Im Haushaltsjahr 1951/52 sind auf dem gewerblichen Sektor ohne Verkehrsbetriebe 22,5 Millionen DM und im folgenden Haushaltsjahr sogar 45 Millionen DM aus Steuermitteln für solche Zwecke zur Verfügung gestellt worden. Und dann kommt gleich ein weiterer Schritt: Sie brauchen eine eigene Bank, um dieses Vermögen zu finanzieren. Die Öffentlichkeit hat diese Dinge bisher ohne große Anteilnahme verfolgt, weil sie sich im allgemeinen hinter einem Schleier von sehr dürftigen Mitteilungen abgewickelt haben. Sie müssen sich aber darüber klar sein, daß die große Masse des deutschen Volkes eine solche Politik scharf verurteilt. Sie entspricht nicht der Vorstellung, die sich die Mehrheit der Wähler von der sozialen Marktwirtschaft gemacht hat. Hier muß daher eine schnelle und radikale Umkehr erfolgen.
Finanziell kann sich eine solche Wandlung für den Staat nur günstig auswirken. Die Einnahmen, die der Bund aus dem gewaltigen Vermögen zur Zeit bezieht, sind mehr als dürftig. Das wird mit einem Schlage anders werden, wenn die Betriebe nunmehr konkurrenzfähig werden müssen und wenn sie das berechtigte Bestreben erhalten, Gewinne zu erzielen. Dann werden auch Sie und alle Finanzminister davon profitieren, denn es wird Ihnen ja bekannt sein, daß von den Gewinnen der Kapitalgesellschaften der weitaus größte Teil in Form von Steuern an den Staat fließt.

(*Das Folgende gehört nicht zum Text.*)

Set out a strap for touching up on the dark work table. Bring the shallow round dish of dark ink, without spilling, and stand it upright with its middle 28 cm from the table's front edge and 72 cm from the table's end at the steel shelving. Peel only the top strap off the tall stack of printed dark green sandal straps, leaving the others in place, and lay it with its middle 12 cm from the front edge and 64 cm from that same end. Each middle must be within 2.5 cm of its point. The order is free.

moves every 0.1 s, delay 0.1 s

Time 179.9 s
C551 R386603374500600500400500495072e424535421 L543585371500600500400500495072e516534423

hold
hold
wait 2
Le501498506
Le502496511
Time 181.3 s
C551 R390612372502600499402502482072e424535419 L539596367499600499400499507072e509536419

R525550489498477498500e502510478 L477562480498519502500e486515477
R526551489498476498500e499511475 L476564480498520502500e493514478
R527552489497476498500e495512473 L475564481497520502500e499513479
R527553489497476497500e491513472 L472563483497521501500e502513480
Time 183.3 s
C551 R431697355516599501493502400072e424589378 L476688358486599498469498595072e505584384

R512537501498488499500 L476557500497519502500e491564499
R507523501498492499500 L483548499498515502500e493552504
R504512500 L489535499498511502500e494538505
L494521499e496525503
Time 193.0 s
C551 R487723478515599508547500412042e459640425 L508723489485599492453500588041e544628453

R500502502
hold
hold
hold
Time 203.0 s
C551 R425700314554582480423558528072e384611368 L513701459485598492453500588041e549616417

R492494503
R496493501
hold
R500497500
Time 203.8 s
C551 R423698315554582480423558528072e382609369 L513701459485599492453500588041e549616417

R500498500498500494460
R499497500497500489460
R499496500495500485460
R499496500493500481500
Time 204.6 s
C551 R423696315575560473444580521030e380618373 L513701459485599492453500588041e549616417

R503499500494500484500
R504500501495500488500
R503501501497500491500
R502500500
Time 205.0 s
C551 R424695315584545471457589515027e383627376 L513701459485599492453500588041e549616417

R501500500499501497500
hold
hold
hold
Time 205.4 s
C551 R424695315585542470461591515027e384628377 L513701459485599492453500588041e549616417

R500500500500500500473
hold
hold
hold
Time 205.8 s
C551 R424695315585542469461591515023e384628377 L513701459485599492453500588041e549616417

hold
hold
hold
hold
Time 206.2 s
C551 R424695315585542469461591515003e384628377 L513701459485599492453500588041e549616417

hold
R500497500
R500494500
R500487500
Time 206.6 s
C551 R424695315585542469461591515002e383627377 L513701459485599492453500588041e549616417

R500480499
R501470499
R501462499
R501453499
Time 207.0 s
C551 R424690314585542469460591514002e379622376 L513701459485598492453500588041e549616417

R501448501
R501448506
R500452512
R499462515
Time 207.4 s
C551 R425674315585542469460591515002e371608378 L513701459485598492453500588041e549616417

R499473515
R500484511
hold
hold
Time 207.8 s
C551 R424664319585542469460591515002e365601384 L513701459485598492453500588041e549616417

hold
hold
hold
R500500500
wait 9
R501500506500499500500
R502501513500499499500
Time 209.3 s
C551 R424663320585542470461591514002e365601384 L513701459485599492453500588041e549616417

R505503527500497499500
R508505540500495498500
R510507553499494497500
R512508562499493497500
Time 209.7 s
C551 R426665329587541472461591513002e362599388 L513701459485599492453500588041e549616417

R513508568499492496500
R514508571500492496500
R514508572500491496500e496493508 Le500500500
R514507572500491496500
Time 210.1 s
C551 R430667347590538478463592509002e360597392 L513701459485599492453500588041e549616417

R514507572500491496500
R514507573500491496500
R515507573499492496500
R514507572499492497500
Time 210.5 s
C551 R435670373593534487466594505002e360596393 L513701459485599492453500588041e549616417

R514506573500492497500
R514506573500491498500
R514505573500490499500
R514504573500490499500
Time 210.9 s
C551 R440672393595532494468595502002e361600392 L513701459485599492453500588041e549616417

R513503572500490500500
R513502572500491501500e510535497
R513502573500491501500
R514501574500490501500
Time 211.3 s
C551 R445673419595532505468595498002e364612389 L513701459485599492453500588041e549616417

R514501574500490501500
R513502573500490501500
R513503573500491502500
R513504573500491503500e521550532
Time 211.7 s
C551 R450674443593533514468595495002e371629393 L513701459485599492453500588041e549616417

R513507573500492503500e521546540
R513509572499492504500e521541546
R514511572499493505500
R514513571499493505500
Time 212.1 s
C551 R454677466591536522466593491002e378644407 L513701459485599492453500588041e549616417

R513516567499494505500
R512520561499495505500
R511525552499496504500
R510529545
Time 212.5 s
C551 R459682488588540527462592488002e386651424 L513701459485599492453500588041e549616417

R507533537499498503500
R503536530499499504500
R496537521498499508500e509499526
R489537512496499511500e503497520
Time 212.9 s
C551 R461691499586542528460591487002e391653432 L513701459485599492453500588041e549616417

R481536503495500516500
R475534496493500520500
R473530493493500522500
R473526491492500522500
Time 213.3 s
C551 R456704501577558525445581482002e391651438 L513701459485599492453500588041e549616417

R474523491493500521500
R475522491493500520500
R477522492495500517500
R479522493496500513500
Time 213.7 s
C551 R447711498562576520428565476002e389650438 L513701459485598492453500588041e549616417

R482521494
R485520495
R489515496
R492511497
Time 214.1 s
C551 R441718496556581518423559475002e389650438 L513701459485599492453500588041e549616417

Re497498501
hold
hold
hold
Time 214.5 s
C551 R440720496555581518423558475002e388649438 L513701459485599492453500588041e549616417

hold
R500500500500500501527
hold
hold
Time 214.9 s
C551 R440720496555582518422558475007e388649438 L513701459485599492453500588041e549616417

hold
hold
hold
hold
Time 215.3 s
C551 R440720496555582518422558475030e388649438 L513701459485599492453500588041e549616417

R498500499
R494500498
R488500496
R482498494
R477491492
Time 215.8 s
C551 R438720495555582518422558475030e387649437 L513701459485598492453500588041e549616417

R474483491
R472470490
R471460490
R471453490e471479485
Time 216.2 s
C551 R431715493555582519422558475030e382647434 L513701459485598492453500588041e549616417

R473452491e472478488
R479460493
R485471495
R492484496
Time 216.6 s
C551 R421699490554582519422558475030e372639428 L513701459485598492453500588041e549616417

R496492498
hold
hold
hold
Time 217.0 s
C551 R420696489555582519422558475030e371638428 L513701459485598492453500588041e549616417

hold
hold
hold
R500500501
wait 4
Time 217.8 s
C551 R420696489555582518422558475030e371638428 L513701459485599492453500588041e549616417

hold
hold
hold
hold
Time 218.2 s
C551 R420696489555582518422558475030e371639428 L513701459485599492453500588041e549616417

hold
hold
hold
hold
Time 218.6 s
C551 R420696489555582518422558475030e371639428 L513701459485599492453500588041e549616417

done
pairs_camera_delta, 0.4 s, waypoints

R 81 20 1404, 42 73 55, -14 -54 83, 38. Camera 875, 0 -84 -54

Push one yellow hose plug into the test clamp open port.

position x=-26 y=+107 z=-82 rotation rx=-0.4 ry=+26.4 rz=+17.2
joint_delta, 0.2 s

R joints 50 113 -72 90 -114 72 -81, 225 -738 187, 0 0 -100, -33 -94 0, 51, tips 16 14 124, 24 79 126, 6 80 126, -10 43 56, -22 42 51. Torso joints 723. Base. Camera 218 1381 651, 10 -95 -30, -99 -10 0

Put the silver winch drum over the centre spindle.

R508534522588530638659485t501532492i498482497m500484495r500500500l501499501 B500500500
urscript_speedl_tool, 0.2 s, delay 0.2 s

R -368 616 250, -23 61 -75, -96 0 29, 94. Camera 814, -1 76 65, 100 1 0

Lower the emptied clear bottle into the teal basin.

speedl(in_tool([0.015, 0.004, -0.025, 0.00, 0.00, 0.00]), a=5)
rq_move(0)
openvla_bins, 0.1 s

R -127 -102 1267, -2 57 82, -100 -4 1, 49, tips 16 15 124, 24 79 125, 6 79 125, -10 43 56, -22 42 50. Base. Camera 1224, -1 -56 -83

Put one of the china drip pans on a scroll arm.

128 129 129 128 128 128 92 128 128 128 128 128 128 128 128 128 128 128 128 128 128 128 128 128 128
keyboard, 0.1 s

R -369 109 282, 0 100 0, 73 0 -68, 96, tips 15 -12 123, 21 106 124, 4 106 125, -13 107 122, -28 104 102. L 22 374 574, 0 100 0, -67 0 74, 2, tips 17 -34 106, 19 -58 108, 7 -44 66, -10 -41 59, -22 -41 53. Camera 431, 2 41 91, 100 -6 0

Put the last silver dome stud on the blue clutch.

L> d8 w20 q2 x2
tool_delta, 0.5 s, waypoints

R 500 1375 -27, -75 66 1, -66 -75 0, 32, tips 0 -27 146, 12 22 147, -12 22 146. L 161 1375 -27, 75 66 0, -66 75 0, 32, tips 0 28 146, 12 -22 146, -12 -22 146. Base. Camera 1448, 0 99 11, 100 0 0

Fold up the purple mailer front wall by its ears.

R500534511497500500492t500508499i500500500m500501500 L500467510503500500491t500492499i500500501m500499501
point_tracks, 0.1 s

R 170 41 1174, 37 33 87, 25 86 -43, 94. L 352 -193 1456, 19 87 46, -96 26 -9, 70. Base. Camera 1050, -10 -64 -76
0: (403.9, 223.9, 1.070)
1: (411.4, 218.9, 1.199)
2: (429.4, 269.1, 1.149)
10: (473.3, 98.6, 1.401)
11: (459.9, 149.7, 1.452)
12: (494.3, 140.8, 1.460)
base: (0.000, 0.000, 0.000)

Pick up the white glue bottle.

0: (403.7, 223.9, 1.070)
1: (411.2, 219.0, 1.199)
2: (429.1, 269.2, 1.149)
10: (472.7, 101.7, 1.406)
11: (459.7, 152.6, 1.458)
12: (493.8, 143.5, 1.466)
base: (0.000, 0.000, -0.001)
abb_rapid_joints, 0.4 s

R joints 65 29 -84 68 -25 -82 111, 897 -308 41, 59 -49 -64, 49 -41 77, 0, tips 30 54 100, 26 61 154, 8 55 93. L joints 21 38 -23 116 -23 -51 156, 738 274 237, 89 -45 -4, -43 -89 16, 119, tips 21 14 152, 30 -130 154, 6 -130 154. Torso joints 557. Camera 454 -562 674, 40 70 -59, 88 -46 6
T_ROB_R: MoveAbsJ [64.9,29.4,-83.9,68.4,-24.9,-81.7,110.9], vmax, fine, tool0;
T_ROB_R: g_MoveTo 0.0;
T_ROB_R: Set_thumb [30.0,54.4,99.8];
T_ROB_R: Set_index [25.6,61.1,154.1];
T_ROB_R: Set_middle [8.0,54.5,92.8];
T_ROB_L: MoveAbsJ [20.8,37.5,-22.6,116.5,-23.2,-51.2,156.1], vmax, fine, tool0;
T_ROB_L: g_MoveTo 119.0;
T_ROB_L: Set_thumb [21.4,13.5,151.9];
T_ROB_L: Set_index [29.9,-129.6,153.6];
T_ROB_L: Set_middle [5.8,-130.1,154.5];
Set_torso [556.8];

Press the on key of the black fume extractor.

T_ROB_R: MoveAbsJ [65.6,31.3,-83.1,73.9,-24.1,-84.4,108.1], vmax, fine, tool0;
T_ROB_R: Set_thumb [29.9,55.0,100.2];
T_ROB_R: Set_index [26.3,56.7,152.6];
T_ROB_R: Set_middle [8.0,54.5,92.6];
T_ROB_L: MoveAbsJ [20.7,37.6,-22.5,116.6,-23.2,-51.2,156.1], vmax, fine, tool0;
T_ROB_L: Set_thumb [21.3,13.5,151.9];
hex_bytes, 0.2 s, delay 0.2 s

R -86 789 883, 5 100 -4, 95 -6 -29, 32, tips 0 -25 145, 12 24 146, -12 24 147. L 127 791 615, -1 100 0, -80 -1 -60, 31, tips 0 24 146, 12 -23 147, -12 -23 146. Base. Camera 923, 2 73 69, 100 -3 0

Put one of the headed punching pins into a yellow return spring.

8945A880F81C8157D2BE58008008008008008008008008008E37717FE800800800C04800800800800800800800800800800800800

Wenden Sie mir bitte nicht ein, für viele in der Hand des Staates befindliche Unternehmungen sei ein solches Verfahren nicht möglich. Das gebe ich ohne weiteres zu. Aber es bleiben genügend Vermögenswerte. um die in den Punkten 1 und 2
unserer Anfrage geforderten Leistungen zu er- i bringen. Gegen diese Pläne sind schon Vorwürfe erhoben worden, und man hat davon gesprochen, es werde wertvollstes Volksgut an Großspekulanten verschleudert. Das Gegenteil ist richtig. Nach unserem Plan soll eine große, ich glaube, MillionenZahl von deutschen Menschen diese Anteilsrechte erhalten. Dabei handelt es sich zum Teil um Personen, die bei allen unseren sozialen Maßnahmen am schlechtesten weggekommen sind. Die Sozialrenten haben eine Aufwertung erfahren, die vielleicht nicht voll befriedigend ist. Diejenigen Menschen aber, die die Sicherung ihres Lebensabends auf das Sparen in Wertpapieren aufgebaut haben, sind bisher leer ausgegangen. Sie stehen in vielen Fällen schlechter da als jeder Sozialrentner.
Ich glaube, Herr Bundesfinanzminister, daß Sie mit uns darin einig sind, daß etwas geschehen muß, denn Sie haben es ja selbst versichert. Aber handeln Sie schnell und so, wie man es von einer Regierung erwarten muß, die unter dem Aufruf zur sozialen Marktwirtschaft gewählt wurde und in der Durchführung der sozialen Marktwirtschaft ihre großen Erfolge errungen hat.